In practice, given the same set of queries, keys, and values, we may want our model to combine different aspects of the knowledge in the data, which can be mathematically represented using different subspaces of the same data.

Given n tokens as rows of a matrix \mathbf{X}, they can be projected into vectors in another subspace by using a linear transformation matrix \mathbf{W}

\mathbf{X}' = \mathbf{X} \mathbf{W}.

The idea of multi-head attention is to perform the same attention mechanism on different learnable subspaces of the same set of queries, keys, and values, whose results are then concatenated and linear transformed again to give the information from different aspects of the data

\mathrm{MultiHead} (\mathbf{Q}, \mathbf{K}, \mathbf{V}) = \begin{bmatrix} \mathrm{head}_{1}, \dots, \mathrm{head}_{h} \end{bmatrix} \mathbf{W}_{O},

where

\mathrm{head}_{i} = \mathrm{Attention} (\mathbf{Q} \mathbf{W}_{Q}, \mathbf{K} \mathbf{W}_{K}, \mathbf{V} \mathbf{W}_{V}).

Parallel Implementation

The linear transformations of inputs for each attention layer can be implemented using fully connected (linear) layers. A vanilla implementation of the multi-head attention layer is to create a separate set of linear layers for each attention head and use a for loop to get the outputs from the h heads.

multi_head_outputs = []
for i in range(h):
    W_q = linear(head_hidden_dim)
    W_k = linear(head_hidden_dim)
    W_v = linear(head_hidden_dim)

    output = Attention(W_q(Q), W_k(K), W_q(V))
    multi_head_outputs.append(output)

A parallel version of the same operation can be implemented using a single set of linear layers. To understand this, first observe the following facts.
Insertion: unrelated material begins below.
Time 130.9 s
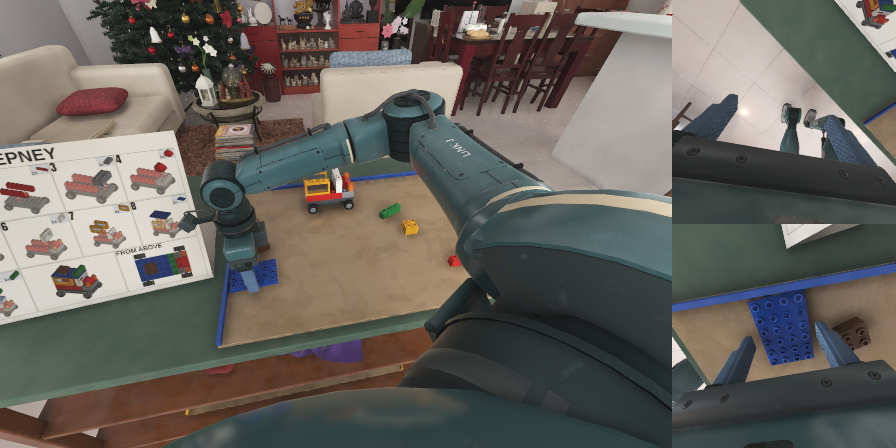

Batch processing of the inputs is supported in Attention(). That is, the input X in Attention(X, X, X) has a shape of (batch_size, seq_len, hidden_dim).
The h different linear transformations \mathbf{W}_{1}, \dots, \mathbf{W}_{h} \in \mathbb{R}^{n \times d} of the same input \mathbf{X} can be grouped and replaced by a single linear transformation matrix \mathbf{W} \in \mathbb{R}^{n \times dh},

\begin{bmatrix} | & & | \\ \mathbf{X} \mathbf{W}_{1} & \dots & \mathbf{X} \mathbf{W}_{h} \\ | & & | \end{bmatrix} = \mathbf{X} \begin{bmatrix} | & & | \\ \mathbf{W}_{1} & \dots & \mathbf{W}_{h} \\ | & & | \end{bmatrix} = \mathbf{X} \mathbf{W}.
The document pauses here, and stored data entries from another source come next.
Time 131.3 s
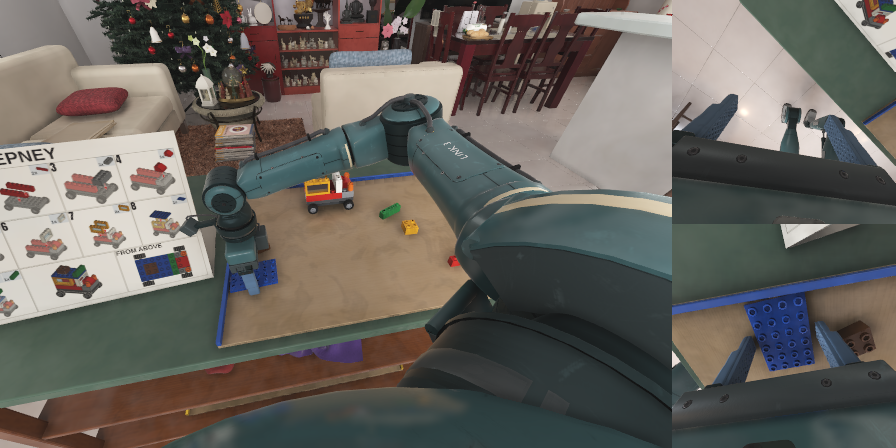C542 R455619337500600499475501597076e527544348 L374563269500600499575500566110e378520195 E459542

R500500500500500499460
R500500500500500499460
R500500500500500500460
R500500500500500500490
class MultiHeadAttention(nn.Module):
    def __init__(self, num_heads, hidden_dim, dropout=0.1, bias=False):
        super().__init__()
        self.num_heads = num_heads
        self.attention = ScaledDotProductAttention(dropout)

        # Here we set `hidden_dim / num_heads` as the input embedding dim of
        # queries, keys, and values in each head.
        # The reason we use `hidden_dim` instead of `hidden_dim / num_heads` as
        # the output dim for `W_q`, `W_k`, and `W_v` is to enable the parallel
        # computation for all heads e.g. the i-th set of `hidden_dim / num_heads`
        # outputs is for the i-th head.
        self.W_q = nn.LazyLinear(hidden_dim, bias=bias)
        self.W_k = nn.LazyLinear(hidden_dim, bias=bias)
        self.W_v = nn.LazyLinear(hidden_dim, bias=bias)
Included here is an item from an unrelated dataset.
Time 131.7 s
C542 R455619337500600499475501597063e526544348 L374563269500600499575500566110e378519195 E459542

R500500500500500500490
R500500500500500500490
        # The input for `W_o` layer is still `hidden_dim` as the `num_heads`
        # number of heads are concatenated before feeding into `W_o` layer.
        self.W_o = nn.LazyLinear(hidden_dim, bias=bias)

    def forward(self, queries, keys, values, valid_lens):
        '''
        The forward computaiton of a transformer attention layer.

        Args:
            queries (batch_size, num_queries, query_dim)
            keys (batch_size, num_keys, query_dim)
            values (batch_size, num_keys, value_dim)
            valid_lens (batch_size, ) or (batch_size, num_queries)

        Returns:
            (batch_size, num_queries, hidden_dim)
        '''

        # multi_queries: (batch_size * num_heads, num_queries, hidden_dim / num_heads)
        multi_queries = self.transpose_qkv(self.W_q(queries))
        # multi_keys: (batch_size * num_heads, num_keys, hidden_dim / num_heads)
        multi_keys = self.transpose_qkv(self.W_k(keys))
        # multi_values: (batch_size * num_heads, num_keys, hidden_dim / num_heads)
        multi_values = self.transpose_qkv(self.W_v(values))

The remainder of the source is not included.